Путь от всеобщего признания и славы просветителя к полному забвению и изоляции оказался таким неожиданным и стремительным, что для живого и общительного грека он стал подобен внезапной смерти. В 1525 году условия заключения 55-летнего монаха в Иосифо-Волоцком монастыре, куда его, отлучив от причастия, отправили на покаяние, были суровыми: «В молчании сидети… и во отлучении и необщении быти ему совершене». От дыма и смрада, от уз и побоев впадал по временам он как бы в омертвение. Позже, на свободе, Максим Грек скажет: «Меня морили дымом, морозом и голодом за грехи мои премногие».
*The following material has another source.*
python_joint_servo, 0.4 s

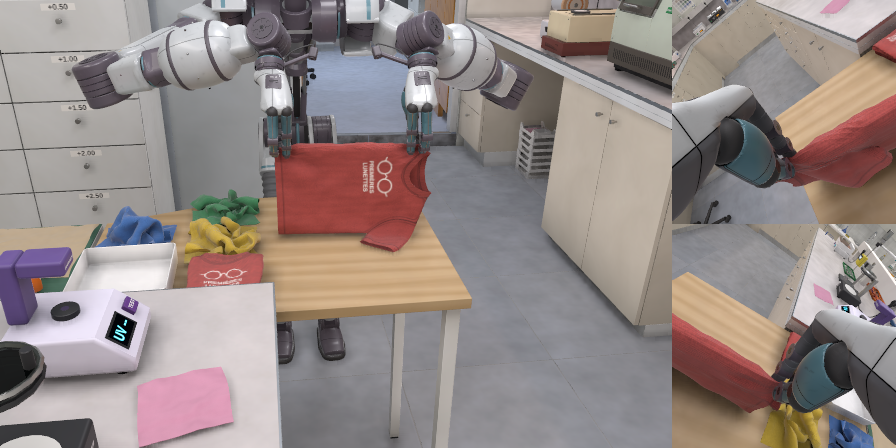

Но на этом его злоключения не закончились. В 1531 году его снова призвали к суду и добавили обвинение в волшебстве, чернокнижии, а также в непочитании русских монахов-чудотворцев, чьи обители владели землями. К счастью на этот раз его сослали в Тверской Отроч монастырь, где надзирать за ним должен был епископ Акакий, который очень уважал ученого грека. Жизнь узника там была вполне сносной: настоятель сажал его за свой стол обедать, давал возможность читать и писать. Вот только причащаться ему разрешили лишь спустя 10 лет.
Не раз Максим Грек пытался воззвать к справедливости и обращался к Собору и митрополитам Московским с «Исповеданием веры», но только митрополит Макарий ответил ему: «Узы твои целуем, яко единого от святых, а помочь мы тебе ничем не можем».
И только после многочисленных просьб Константинопольского, Иерусалимского и Александрийского патриархов и митрополита Макария 81-летнего Максима Грека после 26 лет заточения отпустили на покой в Троице-Сергиев монастырь, где он и скончался в 1556 году. Похоронили его у северо-западной стены Свято-Духовской церкви.
Преподобный Максим оставил около 365 текстов — богословских, апологетических, духовно-нравственных, трактаты по грамматике и структуре языка, послания частным лицам. В них он громил латинян и протестантов; осуждал увлечение астрологией, обличал возраставшее на Руси обрядоверие без подлинной жизни во Христе и даже нападал на бояр-временщиков при малолетнем Иоанне IV, для которого оставил «Главы поучительны к начальствующим правоверно».
А еще после него остался канон Святому Духу, написанный углем на стене тесной сырой тюремной кельи Иосифо-Волоцкого монастыря. Сегодня он звучит во многих наших храмах.
А каждый свой день в темнице преподобный начинал словами сочиненной в утешение самому себе проповеди: «Не тужи, не скорби и не тоскуй, любезная душа, о том, что страдаешь без правды…»
С XVI века труды Максима Грека стали расходиться в многочисленных списках. И хотя канонизирован он был только в год 1000-летия Крещения Руси, его издревле почитали как одного из Радонежских святых. Еще в середине XVII века «Сказание о Максиме Греке» как житие святого было включено в Минею, и появились иконы с его изображением. А в 1591 году были открыты его мощи — они оказались нетленными, даже часть мантии сохранилась.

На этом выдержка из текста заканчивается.